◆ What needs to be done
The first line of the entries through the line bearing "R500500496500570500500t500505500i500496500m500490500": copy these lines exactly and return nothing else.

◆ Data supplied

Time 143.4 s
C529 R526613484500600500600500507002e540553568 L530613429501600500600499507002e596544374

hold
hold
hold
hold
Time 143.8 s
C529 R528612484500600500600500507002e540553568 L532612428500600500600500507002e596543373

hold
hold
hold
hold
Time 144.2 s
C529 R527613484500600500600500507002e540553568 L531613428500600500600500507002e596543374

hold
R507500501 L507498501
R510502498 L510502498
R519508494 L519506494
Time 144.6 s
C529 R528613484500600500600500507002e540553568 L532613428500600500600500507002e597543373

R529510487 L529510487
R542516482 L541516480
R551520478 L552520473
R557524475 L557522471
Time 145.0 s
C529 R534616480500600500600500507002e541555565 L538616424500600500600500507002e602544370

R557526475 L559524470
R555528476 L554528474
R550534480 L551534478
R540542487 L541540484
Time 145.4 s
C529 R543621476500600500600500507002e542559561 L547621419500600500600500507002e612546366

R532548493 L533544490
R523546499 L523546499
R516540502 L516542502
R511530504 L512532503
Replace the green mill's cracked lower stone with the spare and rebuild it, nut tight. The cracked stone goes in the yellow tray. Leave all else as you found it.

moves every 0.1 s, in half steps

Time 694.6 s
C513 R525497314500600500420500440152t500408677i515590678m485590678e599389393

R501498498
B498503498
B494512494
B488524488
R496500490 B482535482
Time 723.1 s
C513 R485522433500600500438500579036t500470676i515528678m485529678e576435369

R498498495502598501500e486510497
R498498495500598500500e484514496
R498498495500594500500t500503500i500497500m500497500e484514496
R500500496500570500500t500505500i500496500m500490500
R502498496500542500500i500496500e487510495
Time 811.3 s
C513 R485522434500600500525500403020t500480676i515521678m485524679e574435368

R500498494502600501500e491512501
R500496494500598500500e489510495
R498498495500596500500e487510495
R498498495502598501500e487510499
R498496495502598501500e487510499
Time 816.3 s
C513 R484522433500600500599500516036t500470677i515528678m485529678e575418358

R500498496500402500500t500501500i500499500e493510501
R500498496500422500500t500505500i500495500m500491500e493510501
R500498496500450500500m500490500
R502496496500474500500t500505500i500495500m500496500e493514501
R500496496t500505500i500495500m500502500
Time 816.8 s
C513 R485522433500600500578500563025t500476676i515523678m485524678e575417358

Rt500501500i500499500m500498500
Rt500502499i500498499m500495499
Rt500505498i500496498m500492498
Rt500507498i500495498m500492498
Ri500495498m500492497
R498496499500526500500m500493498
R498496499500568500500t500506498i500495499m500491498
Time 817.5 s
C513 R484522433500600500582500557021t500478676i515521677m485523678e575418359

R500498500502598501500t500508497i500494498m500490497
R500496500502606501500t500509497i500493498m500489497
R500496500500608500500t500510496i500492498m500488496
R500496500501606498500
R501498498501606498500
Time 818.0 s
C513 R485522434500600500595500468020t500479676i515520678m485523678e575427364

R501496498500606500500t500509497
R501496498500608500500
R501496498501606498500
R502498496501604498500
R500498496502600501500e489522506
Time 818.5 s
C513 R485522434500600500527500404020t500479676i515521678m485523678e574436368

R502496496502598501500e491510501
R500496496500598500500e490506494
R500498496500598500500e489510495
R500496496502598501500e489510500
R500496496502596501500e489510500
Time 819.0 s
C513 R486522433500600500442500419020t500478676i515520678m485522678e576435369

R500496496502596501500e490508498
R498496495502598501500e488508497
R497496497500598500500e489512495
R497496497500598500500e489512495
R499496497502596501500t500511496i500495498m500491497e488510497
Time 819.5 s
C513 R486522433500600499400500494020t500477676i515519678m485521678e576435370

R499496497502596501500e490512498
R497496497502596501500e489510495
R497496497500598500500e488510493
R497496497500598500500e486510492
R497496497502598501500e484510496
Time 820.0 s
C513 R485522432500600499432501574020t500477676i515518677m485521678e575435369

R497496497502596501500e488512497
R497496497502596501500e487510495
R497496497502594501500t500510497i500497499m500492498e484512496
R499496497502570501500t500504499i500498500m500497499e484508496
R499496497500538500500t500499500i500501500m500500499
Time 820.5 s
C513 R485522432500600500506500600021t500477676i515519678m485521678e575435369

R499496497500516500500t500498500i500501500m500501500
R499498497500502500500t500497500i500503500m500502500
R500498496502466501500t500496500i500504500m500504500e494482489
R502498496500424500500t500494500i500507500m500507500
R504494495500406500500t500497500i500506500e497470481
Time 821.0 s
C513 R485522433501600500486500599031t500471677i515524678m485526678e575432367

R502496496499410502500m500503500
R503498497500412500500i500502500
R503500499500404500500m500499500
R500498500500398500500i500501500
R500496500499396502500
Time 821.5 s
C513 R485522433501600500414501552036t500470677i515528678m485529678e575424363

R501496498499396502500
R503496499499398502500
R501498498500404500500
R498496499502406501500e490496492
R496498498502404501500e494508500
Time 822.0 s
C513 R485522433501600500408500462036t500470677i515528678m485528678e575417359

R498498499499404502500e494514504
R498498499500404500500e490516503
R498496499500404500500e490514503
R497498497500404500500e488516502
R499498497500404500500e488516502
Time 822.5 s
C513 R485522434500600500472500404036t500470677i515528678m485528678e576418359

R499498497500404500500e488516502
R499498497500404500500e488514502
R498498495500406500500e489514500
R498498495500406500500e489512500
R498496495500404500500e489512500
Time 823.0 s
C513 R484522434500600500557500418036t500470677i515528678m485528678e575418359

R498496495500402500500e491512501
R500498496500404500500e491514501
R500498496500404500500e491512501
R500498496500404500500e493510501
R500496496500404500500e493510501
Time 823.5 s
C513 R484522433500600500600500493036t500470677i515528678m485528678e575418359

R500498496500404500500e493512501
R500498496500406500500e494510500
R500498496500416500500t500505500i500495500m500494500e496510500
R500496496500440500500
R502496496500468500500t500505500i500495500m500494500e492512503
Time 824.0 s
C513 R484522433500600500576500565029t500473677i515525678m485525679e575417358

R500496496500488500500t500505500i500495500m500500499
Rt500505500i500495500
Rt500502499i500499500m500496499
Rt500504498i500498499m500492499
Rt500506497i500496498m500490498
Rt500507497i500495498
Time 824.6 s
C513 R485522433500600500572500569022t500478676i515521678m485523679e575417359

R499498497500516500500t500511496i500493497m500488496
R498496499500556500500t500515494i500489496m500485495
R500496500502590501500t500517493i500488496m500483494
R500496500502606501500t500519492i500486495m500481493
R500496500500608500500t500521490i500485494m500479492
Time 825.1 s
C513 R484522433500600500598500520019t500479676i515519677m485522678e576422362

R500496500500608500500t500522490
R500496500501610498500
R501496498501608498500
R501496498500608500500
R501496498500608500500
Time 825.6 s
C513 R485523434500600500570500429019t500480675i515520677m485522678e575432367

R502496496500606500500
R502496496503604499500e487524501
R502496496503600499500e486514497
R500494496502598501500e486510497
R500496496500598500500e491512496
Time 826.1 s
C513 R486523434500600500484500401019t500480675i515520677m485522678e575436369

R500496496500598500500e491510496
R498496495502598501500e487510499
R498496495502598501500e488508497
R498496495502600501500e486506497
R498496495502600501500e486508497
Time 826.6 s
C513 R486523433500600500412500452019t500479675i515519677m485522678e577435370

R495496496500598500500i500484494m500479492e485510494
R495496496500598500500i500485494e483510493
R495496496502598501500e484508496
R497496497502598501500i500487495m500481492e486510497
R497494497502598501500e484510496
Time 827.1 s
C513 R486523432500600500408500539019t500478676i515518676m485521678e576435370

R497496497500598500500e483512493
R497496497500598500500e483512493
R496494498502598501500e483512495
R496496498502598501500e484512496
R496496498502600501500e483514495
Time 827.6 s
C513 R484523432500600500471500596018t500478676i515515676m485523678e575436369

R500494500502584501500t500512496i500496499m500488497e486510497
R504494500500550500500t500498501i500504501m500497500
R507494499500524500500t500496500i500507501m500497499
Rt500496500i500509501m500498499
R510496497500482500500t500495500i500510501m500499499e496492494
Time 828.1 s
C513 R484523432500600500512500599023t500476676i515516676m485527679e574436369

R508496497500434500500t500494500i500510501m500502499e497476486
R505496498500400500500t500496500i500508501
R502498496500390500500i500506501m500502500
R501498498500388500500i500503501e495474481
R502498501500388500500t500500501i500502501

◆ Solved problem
Time 143.4 s
C529 R526613484500600500600500507002e540553568 L530613429501600500600499507002e596544374

hold
hold
hold
hold
Time 143.8 s
C529 R528612484500600500600500507002e540553568 L532612428500600500600500507002e596543373

hold
hold
hold
hold
Time 144.2 s
C529 R527613484500600500600500507002e540553568 L531613428500600500600500507002e596543374

hold
R507500501 L507498501
R510502498 L510502498
R519508494 L519506494
Time 144.6 s
C529 R528613484500600500600500507002e540553568 L532613428500600500600500507002e597543373

R529510487 L529510487
R542516482 L541516480
R551520478 L552520473
R557524475 L557522471
Time 145.0 s
C529 R534616480500600500600500507002e541555565 L538616424500600500600500507002e602544370

R557526475 L559524470
R555528476 L554528474
R550534480 L551534478
R540542487 L541540484
Time 145.4 s
C529 R543621476500600500600500507002e542559561 L547621419500600500600500507002e612546366

R532548493 L533544490
R523546499 L523546499
R516540502 L516542502
R511530504 L512532503
Replace the green mill's cracked lower stone with the spare and rebuild it, nut tight. The cracked stone goes in the yellow tray. Leave all else as you found it.

moves every 0.1 s, in half steps

Time 694.6 s
C513 R525497314500600500420500440152t500408677i515590678m485590678e599389393

R501498498
B498503498
B494512494
B488524488
R496500490 B482535482
Time 723.1 s
C513 R485522433500600500438500579036t500470676i515528678m485529678e576435369

R498498495502598501500e486510497
R498498495500598500500e484514496
R498498495500594500500t500503500i500497500m500497500e484514496
R500500496500570500500t500505500i500496500m500490500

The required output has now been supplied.